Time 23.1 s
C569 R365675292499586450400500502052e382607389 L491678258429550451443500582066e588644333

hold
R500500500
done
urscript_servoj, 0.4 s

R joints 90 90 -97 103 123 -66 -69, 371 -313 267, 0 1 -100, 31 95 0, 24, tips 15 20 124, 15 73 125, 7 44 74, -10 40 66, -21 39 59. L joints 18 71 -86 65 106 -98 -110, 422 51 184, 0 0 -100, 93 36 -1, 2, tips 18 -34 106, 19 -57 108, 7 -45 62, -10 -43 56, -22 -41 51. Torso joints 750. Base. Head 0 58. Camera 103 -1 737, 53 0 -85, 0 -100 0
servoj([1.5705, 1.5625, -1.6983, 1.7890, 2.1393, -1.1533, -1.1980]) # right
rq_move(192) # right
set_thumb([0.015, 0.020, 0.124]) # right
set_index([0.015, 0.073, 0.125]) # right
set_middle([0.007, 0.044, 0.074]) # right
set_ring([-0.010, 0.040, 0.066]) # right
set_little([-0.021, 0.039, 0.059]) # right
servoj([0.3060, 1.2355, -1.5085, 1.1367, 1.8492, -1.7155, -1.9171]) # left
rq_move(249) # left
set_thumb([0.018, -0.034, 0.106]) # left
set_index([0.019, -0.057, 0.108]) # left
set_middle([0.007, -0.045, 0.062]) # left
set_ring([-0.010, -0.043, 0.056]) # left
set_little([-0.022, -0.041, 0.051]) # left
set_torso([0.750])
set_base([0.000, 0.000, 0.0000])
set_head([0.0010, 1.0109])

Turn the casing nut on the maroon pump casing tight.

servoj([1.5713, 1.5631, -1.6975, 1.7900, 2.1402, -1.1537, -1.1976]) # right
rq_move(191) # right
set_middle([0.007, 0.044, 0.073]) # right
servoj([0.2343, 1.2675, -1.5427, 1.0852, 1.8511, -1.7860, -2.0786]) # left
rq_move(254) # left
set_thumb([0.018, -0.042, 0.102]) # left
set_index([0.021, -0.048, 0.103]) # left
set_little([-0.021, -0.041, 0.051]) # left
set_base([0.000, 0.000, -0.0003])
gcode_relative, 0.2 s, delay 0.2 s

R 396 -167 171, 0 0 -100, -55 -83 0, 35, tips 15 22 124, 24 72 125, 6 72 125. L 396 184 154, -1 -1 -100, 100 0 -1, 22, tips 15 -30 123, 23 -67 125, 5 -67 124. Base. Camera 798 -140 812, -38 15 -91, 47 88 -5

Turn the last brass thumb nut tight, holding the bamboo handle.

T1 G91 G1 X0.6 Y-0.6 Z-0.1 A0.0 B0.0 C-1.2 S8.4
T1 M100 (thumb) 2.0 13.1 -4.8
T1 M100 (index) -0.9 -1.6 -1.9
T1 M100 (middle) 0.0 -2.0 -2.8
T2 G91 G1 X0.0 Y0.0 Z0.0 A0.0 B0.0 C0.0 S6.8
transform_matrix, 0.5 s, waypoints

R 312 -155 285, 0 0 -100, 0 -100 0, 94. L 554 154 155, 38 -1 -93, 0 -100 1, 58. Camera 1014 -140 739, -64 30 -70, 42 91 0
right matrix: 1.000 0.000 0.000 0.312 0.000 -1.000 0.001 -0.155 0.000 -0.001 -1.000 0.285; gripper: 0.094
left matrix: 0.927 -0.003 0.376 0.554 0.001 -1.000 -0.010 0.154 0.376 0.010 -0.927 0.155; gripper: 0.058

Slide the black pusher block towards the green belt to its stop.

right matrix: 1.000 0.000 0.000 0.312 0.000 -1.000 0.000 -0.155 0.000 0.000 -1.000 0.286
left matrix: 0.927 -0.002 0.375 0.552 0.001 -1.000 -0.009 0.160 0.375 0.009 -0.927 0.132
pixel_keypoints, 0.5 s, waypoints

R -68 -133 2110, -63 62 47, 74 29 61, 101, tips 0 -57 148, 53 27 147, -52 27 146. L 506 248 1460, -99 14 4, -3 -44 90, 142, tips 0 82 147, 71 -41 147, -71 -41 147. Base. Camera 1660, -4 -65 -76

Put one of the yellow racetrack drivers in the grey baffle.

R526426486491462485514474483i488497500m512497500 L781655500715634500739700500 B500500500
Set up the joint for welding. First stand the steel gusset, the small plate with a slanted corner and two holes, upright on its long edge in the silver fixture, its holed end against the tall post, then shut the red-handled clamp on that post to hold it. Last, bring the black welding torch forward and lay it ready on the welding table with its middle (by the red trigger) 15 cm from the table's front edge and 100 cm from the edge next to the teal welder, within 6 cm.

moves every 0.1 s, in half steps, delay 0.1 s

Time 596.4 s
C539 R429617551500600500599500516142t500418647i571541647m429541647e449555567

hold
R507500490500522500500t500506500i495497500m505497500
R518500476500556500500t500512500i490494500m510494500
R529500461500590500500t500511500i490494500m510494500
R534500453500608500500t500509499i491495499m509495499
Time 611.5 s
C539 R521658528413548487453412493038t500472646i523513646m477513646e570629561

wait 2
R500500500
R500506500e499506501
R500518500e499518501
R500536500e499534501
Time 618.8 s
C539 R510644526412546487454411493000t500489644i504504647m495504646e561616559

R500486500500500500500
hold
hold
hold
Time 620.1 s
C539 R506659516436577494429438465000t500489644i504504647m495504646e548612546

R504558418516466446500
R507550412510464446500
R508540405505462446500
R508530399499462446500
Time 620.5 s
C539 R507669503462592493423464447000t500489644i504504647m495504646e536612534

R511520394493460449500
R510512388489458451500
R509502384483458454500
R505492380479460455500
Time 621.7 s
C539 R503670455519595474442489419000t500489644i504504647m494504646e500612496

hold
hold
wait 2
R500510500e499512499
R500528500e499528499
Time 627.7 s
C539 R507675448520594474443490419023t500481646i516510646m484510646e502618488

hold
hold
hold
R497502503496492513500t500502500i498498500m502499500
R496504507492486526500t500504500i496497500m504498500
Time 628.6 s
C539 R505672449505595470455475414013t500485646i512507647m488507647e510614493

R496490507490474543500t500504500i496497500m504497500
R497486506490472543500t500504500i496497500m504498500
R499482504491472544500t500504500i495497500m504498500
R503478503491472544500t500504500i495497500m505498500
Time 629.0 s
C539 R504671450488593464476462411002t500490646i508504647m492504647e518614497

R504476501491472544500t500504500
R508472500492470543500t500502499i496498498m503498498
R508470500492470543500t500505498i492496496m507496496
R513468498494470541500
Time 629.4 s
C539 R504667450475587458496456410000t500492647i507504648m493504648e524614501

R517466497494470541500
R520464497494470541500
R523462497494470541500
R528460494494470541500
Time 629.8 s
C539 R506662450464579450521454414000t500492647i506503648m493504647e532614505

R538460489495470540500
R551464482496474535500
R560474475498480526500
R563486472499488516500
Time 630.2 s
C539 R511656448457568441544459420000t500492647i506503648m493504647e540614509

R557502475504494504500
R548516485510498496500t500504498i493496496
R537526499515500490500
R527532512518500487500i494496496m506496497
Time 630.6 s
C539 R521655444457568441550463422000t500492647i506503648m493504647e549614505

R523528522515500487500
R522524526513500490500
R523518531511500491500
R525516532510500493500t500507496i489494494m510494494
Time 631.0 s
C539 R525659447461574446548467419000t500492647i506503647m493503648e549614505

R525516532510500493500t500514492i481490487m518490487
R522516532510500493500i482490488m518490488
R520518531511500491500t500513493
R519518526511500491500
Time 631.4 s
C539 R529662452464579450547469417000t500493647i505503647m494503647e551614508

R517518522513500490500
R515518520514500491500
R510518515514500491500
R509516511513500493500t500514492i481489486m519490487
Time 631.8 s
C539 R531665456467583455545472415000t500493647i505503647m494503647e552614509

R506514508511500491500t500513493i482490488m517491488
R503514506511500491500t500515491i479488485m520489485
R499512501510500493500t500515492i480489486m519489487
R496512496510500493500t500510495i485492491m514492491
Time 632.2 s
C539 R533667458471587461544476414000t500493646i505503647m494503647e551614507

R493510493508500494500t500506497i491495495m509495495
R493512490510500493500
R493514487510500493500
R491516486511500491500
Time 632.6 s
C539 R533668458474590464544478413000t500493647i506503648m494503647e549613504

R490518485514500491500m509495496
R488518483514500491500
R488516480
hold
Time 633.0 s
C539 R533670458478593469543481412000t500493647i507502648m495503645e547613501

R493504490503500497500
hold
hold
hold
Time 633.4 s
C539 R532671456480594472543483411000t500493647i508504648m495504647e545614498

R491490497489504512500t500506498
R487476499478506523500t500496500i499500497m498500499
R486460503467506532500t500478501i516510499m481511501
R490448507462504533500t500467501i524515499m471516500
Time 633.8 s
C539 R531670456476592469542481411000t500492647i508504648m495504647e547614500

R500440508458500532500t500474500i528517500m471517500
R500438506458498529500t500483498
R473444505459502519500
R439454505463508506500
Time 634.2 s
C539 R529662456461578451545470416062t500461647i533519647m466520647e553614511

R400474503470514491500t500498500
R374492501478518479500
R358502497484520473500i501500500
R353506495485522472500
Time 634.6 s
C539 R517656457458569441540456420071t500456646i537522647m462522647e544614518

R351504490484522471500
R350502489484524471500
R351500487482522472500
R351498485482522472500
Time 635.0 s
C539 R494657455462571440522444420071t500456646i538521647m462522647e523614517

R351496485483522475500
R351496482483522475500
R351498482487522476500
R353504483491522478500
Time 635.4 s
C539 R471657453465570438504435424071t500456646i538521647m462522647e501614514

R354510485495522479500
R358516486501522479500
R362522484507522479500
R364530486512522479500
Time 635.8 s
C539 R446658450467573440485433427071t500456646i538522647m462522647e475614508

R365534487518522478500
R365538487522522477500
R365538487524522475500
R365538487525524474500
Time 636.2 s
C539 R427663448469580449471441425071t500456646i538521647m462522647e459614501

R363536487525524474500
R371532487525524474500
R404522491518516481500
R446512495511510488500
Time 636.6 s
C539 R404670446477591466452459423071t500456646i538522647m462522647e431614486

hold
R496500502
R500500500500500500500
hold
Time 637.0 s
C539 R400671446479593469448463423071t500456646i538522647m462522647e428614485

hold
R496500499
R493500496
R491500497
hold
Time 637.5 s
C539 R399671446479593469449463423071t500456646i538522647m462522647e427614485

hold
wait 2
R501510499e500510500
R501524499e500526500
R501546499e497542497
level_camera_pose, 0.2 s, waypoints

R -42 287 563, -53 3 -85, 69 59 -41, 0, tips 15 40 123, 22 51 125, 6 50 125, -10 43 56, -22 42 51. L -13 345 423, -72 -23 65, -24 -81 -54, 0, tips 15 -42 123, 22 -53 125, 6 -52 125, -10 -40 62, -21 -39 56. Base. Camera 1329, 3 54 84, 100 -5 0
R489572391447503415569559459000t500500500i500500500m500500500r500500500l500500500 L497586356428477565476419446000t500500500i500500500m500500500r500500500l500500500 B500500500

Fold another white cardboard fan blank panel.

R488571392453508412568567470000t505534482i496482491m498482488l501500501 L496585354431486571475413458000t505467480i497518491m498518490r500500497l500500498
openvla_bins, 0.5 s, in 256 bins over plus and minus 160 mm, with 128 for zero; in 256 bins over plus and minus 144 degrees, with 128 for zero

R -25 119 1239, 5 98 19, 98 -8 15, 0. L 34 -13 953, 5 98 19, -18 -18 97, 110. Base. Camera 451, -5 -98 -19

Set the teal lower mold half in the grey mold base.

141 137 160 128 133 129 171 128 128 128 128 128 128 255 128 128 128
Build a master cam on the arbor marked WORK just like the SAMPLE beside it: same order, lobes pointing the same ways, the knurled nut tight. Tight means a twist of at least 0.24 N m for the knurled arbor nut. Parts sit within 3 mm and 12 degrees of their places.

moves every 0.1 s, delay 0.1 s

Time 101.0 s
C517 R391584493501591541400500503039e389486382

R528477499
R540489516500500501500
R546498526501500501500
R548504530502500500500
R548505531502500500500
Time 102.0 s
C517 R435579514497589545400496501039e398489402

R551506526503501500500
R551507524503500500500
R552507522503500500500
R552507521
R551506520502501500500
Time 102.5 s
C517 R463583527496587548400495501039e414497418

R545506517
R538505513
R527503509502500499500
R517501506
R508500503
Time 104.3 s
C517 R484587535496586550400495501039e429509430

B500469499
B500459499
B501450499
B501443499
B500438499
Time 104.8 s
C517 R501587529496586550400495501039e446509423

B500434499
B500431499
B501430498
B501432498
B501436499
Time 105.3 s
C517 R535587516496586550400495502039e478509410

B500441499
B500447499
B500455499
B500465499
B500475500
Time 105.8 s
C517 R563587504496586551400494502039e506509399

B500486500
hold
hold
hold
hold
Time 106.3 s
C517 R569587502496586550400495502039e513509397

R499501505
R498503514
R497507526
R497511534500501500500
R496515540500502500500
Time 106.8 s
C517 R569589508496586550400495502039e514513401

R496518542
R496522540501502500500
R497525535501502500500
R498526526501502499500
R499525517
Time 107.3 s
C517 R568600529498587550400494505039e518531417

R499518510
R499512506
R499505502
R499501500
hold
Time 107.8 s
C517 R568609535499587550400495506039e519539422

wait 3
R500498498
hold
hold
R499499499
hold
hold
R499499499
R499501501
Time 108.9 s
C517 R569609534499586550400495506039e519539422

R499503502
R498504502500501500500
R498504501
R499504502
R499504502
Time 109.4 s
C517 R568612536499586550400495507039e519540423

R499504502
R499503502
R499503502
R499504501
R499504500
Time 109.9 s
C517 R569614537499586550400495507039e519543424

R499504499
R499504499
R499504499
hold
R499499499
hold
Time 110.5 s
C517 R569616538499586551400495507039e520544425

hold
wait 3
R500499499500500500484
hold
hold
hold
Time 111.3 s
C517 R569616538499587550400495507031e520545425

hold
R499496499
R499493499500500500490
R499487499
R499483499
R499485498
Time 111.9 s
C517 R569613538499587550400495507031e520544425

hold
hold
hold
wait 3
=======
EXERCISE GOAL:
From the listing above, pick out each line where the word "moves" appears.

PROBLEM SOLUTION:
moves every 0.1 s, in half steps, delay 0.1 s
moves every 0.1 s, delay 0.1 s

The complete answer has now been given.